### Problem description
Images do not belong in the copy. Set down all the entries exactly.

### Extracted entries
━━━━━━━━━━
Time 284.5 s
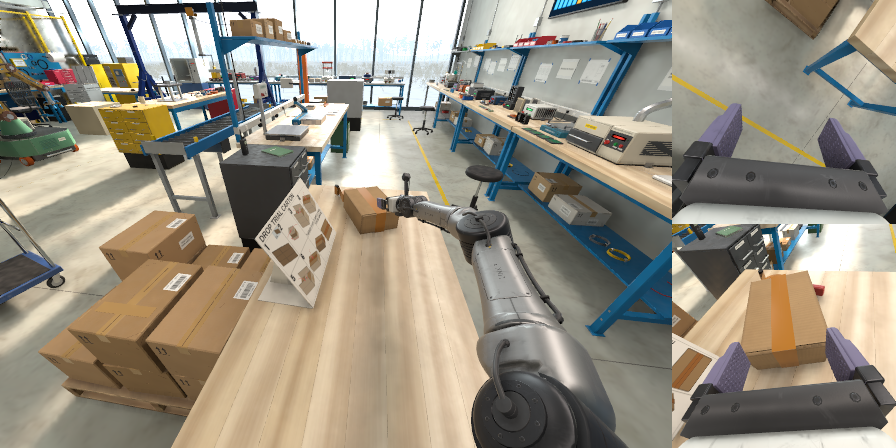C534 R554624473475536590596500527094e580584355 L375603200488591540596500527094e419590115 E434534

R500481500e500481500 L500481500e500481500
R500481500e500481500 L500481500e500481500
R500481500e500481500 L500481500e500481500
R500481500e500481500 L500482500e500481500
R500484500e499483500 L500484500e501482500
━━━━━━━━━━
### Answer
Time 284.5 s
C534 R554624473475536590596500527094e580584355 L375603200488591540596500527094e419590115 E434534

R500481500e500481500 L500481500e500481500
R500481500e500481500 L500481500e500481500
R500481500e500481500 L500481500e500481500
R500481500e500481500 L500482500e500481500
R500484500e499483500 L500484500e501482500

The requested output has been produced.